Humans need the music of nature, according to environmental psychologist Eleanor Ratcliffe, PhD. Recent research shows that the repetition and slow rhythm in birdsong, wind, water, leaves rustling and all nature sounds helps humans tune out other distractions.
Here are the earliest recordings of the “songs” of nature
• 1889 • Boy violinist Ludwig Paul Koch makes first known birdsong recording with a phonograph, Frankfurt Zoo
• 1924 • First radio broadcast of cellist Beatrice Harrison playing while nightingales sang and echoed the notes of the cello
• 1929 • Ludwig Paul Koch invents the sound-book to record animal sounds by attaching gramophone records to an illustrated book
• 1936 • Ludwig Paul Koch records birds in the park of The Royal Castle of Laeken, Belgium
• Late 1940s • First recording of a marine mammal, the beluga (or white) whales, Canada
• 1955 • William W.H. Gunn, a pioneer soundscape composer, releases A Day in Algonquin Park, recordings of sounds in the forest, marsh and lake in Algonquin Provincial Park, Ontario, Canada
• 1958 • Herpetologist (studies reptiles and amphibians) Charles M. Bogert compiles and narrates sounds of frogs and toads recorded in swamps, lakes, woods, and road-side ditches across North America
• 1960 • Jim Fassett’s Symphony of Birds introduces musique concrete, sound assembled from field recordings of bird calls mixed with manipulated bird sounds
• 1964 • Composer Walter De Maria releases Cricket Music, his drumming mixed with field recordings of nature, including insects
Playing IN and WITH the River
Despite limitations of the 2019–2020 Coronavirus Pandemic, Tree-o recently jumped at an invite to perform a three-day outdoor pop-up concert in Breckenridge, a ski resort town in Colorado. The venue fit the adventurous trio—in the middle of the gently flowing Blue River. Smith immediately started designing a seven-foot-tall water harp. As always, he yearned to push boundaries. So, he hand built the water harp to amplify the sound of the water.
Smith planted his water harp a few inches under water behind him. The harp’s string picked up the vibrations of the rippling water and amplified them through huge speakers on the grassy hillside.
It was a Saturday evening in August and the scene looked like a postcard: Barefoot children climbing onto boulders in the Blue River. Parents, hikers, and cyclists were taking a break on the grassy hill. One hour before sunset, the scene turned surreal. Tree-o appeared. In the water!
Smith in a black tuxedo coattails waded out into the shallow river first.

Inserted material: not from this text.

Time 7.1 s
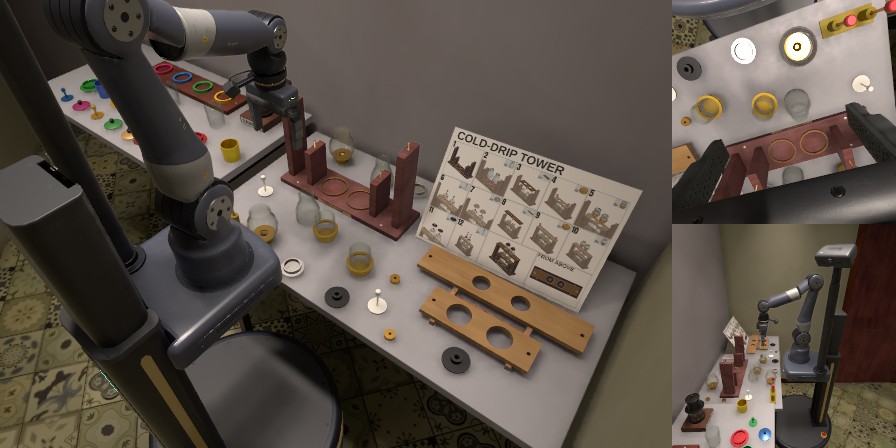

Larkin, in a white tuxedo vest, was followed by Lauffer, who was decked out in a full-length black evening gown. The trio nonchalantly positioned themselves closely in a triangle, facing each other. They launched into a soft melody. Children kept on playing in the water, a dog romped and splashed, as the sound of the current got louder and louder, and Tree-o improvised melodies with the sound of the river. Mid-way through Tree-o’s concert, Smith introduced Larkin, Lauffer, and lastly, the water.
Before the cold, wet trio waded out of the river, Smith took a moment to express their gratitude: “We will remember we shared this moment with a bunch of strangers in one of the only venues available to us now, and that is nature.”
After the audience applauded, the river kept playing and playing, and playing.